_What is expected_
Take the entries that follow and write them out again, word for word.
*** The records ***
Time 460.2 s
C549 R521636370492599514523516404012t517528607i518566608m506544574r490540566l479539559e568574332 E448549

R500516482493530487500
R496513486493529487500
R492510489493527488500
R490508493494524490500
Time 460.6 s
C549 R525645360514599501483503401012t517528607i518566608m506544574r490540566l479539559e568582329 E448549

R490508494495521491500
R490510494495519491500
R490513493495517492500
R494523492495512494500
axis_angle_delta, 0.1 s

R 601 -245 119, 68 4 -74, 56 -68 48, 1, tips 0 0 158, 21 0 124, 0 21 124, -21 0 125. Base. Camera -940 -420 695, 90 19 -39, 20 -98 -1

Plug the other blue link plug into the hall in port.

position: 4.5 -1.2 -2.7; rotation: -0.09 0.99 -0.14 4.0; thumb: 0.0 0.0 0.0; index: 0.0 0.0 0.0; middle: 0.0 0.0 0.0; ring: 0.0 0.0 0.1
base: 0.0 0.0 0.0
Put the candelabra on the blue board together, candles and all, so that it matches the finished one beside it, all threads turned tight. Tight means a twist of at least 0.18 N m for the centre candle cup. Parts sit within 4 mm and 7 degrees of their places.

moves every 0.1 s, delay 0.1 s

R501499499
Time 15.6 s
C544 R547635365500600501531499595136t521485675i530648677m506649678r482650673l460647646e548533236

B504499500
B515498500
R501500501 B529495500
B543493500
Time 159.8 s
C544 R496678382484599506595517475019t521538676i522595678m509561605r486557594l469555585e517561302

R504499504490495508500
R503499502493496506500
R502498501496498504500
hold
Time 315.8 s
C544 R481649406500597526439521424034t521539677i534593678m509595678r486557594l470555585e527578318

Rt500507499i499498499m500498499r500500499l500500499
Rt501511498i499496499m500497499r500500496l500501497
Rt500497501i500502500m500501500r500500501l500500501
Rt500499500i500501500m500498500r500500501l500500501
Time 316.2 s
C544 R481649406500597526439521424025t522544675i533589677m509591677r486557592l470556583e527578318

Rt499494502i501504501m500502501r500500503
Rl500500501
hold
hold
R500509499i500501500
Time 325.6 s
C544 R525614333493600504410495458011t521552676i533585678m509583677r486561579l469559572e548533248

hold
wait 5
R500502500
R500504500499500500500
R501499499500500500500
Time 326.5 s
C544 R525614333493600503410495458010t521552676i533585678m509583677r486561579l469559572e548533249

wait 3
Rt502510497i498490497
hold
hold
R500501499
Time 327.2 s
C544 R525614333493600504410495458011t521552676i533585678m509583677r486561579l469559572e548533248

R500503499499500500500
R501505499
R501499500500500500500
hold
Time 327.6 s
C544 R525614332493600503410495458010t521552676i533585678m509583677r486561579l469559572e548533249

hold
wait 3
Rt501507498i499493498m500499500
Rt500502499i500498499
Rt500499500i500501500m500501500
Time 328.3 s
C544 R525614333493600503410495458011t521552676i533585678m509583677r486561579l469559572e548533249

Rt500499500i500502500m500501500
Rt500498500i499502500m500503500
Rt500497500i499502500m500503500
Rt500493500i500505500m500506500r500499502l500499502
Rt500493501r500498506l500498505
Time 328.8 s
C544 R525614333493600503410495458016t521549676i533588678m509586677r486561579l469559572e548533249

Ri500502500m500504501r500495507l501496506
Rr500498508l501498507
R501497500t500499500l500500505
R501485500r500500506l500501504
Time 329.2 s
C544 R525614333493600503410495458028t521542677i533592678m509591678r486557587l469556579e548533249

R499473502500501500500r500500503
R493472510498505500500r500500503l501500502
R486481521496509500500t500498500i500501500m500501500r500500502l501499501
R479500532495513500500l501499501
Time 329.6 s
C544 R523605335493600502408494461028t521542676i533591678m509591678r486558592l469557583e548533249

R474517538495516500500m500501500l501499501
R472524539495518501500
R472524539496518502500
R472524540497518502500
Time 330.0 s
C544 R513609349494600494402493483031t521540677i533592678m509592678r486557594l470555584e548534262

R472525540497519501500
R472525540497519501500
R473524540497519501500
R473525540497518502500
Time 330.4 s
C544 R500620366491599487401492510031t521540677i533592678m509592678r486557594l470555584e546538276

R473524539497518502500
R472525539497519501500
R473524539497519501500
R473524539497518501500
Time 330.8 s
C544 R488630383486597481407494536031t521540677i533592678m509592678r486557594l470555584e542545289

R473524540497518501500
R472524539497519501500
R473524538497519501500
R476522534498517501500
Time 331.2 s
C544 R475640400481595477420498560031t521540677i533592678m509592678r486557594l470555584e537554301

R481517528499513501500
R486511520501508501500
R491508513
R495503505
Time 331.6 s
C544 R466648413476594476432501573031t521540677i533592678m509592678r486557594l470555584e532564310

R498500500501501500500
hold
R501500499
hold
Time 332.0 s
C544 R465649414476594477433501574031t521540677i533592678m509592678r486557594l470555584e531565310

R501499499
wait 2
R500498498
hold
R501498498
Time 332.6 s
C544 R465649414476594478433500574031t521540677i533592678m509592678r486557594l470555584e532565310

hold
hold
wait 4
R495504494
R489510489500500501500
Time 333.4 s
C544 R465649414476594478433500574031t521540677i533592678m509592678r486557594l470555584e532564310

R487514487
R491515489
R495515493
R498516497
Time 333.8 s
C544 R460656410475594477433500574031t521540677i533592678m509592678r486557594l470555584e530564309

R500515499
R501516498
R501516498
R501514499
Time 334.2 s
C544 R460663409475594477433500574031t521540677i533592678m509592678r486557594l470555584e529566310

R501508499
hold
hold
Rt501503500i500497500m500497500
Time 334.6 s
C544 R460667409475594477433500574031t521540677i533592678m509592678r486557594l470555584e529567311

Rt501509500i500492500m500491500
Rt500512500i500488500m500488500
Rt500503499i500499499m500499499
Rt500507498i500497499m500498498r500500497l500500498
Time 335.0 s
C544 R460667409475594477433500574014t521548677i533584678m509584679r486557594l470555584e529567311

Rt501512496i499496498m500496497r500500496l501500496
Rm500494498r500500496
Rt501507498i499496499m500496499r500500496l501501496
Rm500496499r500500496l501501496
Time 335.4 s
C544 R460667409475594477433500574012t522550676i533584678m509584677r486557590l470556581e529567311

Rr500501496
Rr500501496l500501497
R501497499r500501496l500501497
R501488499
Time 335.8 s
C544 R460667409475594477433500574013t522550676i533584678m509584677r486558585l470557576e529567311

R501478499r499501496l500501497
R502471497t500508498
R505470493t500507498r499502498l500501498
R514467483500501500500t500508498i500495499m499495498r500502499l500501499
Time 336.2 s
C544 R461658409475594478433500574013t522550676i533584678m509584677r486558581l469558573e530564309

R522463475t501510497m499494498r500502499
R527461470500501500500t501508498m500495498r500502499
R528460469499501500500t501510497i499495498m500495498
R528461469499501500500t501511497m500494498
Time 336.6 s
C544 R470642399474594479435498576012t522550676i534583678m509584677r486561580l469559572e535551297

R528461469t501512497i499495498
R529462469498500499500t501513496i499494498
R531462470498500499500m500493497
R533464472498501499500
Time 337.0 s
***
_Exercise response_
Time 460.2 s
C549 R521636370492599514523516404012t517528607i518566608m506544574r490540566l479539559e568574332 E448549

R500516482493530487500
R496513486493529487500
R492510489493527488500
R490508493494524490500
Time 460.6 s
C549 R525645360514599501483503401012t517528607i518566608m506544574r490540566l479539559e568582329 E448549

R490508494495521491500
R490510494495519491500
R490513493495517492500
R494523492495512494500
axis_angle_delta, 0.1 s

R 601 -245 119, 68 4 -74, 56 -68 48, 1, tips 0 0 158, 21 0 124, 0 21 124, -21 0 125. Base. Camera -940 -420 695, 90 19 -39, 20 -98 -1

Plug the other blue link plug into the hall in port.

position: 4.5 -1.2 -2.7; rotation: -0.09 0.99 -0.14 4.0; thumb: 0.0 0.0 0.0; index: 0.0 0.0 0.0; middle: 0.0 0.0 0.0; ring: 0.0 0.0 0.1
base: 0.0 0.0 0.0
Put the candelabra on the blue board together, candles and all, so that it matches the finished one beside it, all threads turned tight. Tight means a twist of at least 0.18 N m for the centre candle cup. Parts sit within 4 mm and 7 degrees of their places.

moves every 0.1 s, delay 0.1 s

R501499499
Time 15.6 s
C544 R547635365500600501531499595136t521485675i530648677m506649678r482650673l460647646e548533236

B504499500
B515498500
R501500501 B529495500
B543493500
Time 159.8 s
C544 R496678382484599506595517475019t521538676i522595678m509561605r486557594l469555585e517561302

R504499504490495508500
R503499502493496506500
R502498501496498504500
hold
Time 315.8 s
C544 R481649406500597526439521424034t521539677i534593678m509595678r486557594l470555585e527578318

Rt500507499i499498499m500498499r500500499l500500499
Rt501511498i499496499m500497499r500500496l500501497
Rt500497501i500502500m500501500r500500501l500500501
Rt500499500i500501500m500498500r500500501l500500501
Time 316.2 s
C544 R481649406500597526439521424025t522544675i533589677m509591677r486557592l470556583e527578318

Rt499494502i501504501m500502501r500500503
Rl500500501
hold
hold
R500509499i500501500
Time 325.6 s
C544 R525614333493600504410495458011t521552676i533585678m509583677r486561579l469559572e548533248

hold
wait 5
R500502500
R500504500499500500500
R501499499500500500500
Time 326.5 s
C544 R525614333493600503410495458010t521552676i533585678m509583677r486561579l469559572e548533249

wait 3
Rt502510497i498490497
hold
hold
R500501499
Time 327.2 s
C544 R525614333493600504410495458011t521552676i533585678m509583677r486561579l469559572e548533248

R500503499499500500500
R501505499
R501499500500500500500
hold
Time 327.6 s
C544 R525614332493600503410495458010t521552676i533585678m509583677r486561579l469559572e548533249

hold
wait 3
Rt501507498i499493498m500499500
Rt500502499i500498499
Rt500499500i500501500m500501500
Time 328.3 s
C544 R525614333493600503410495458011t521552676i533585678m509583677r486561579l469559572e548533249

Rt500499500i500502500m500501500
Rt500498500i499502500m500503500
Rt500497500i499502500m500503500
Rt500493500i500505500m500506500r500499502l500499502
Rt500493501r500498506l500498505
Time 328.8 s
C544 R525614333493600503410495458016t521549676i533588678m509586677r486561579l469559572e548533249

Ri500502500m500504501r500495507l501496506
Rr500498508l501498507
R501497500t500499500l500500505
R501485500r500500506l500501504
Time 329.2 s
C544 R525614333493600503410495458028t521542677i533592678m509591678r486557587l469556579e548533249

R499473502500501500500r500500503
R493472510498505500500r500500503l501500502
R486481521496509500500t500498500i500501500m500501500r500500502l501499501
R479500532495513500500l501499501
Time 329.6 s
C544 R523605335493600502408494461028t521542676i533591678m509591678r486558592l469557583e548533249

R474517538495516500500m500501500l501499501
R472524539495518501500
R472524539496518502500
R472524540497518502500
Time 330.0 s
C544 R513609349494600494402493483031t521540677i533592678m509592678r486557594l470555584e548534262

R472525540497519501500
R472525540497519501500
R473524540497519501500
R473525540497518502500
Time 330.4 s
C544 R500620366491599487401492510031t521540677i533592678m509592678r486557594l470555584e546538276

R473524539497518502500
R472525539497519501500
R473524539497519501500
R473524539497518501500
Time 330.8 s
C544 R488630383486597481407494536031t521540677i533592678m509592678r486557594l470555584e542545289

R473524540497518501500
R472524539497519501500
R473524538497519501500
R476522534498517501500
Time 331.2 s
C544 R475640400481595477420498560031t521540677i533592678m509592678r486557594l470555584e537554301

R481517528499513501500
R486511520501508501500
R491508513
R495503505
Time 331.6 s
C544 R466648413476594476432501573031t521540677i533592678m509592678r486557594l470555584e532564310

R498500500501501500500
hold
R501500499
hold
Time 332.0 s
C544 R465649414476594477433501574031t521540677i533592678m509592678r486557594l470555584e531565310

R501499499
wait 2
R500498498
hold
R501498498
Time 332.6 s
C544 R465649414476594478433500574031t521540677i533592678m509592678r486557594l470555584e532565310

hold
hold
wait 4
R495504494
R489510489500500501500
Time 333.4 s
C544 R465649414476594478433500574031t521540677i533592678m509592678r486557594l470555584e532564310

R487514487
R491515489
R495515493
R498516497
Time 333.8 s
C544 R460656410475594477433500574031t521540677i533592678m509592678r486557594l470555584e530564309

R500515499
R501516498
R501516498
R501514499
Time 334.2 s
C544 R460663409475594477433500574031t521540677i533592678m509592678r486557594l470555584e529566310

R501508499
hold
hold
Rt501503500i500497500m500497500
Time 334.6 s
C544 R460667409475594477433500574031t521540677i533592678m509592678r486557594l470555584e529567311

Rt501509500i500492500m500491500
Rt500512500i500488500m500488500
Rt500503499i500499499m500499499
Rt500507498i500497499m500498498r500500497l500500498
Time 335.0 s
C544 R460667409475594477433500574014t521548677i533584678m509584679r486557594l470555584e529567311

Rt501512496i499496498m500496497r500500496l501500496
Rm500494498r500500496
Rt501507498i499496499m500496499r500500496l501501496
Rm500496499r500500496l501501496
Time 335.4 s
C544 R460667409475594477433500574012t522550676i533584678m509584677r486557590l470556581e529567311

Rr500501496
Rr500501496l500501497
R501497499r500501496l500501497
R501488499
Time 335.8 s
C544 R460667409475594477433500574013t522550676i533584678m509584677r486558585l470557576e529567311

R501478499r499501496l500501497
R502471497t500508498
R505470493t500507498r499502498l500501498
R514467483500501500500t500508498i500495499m499495498r500502499l500501499
Time 336.2 s
C544 R461658409475594478433500574013t522550676i533584678m509584677r486558581l469558573e530564309

R522463475t501510497m499494498r500502499
R527461470500501500500t501508498m500495498r500502499
R528460469499501500500t501510497i499495498m500495498
R528461469499501500500t501511497m500494498
Time 336.6 s
C544 R470642399474594479435498576012t522550676i534583678m509584677r486561580l469559572e535551297

R528461469t501512497i499495498
R529462469498500499500t501513496i499494498
R531462470498500499500m500493497
R533464472498501499500
Time 337.0 s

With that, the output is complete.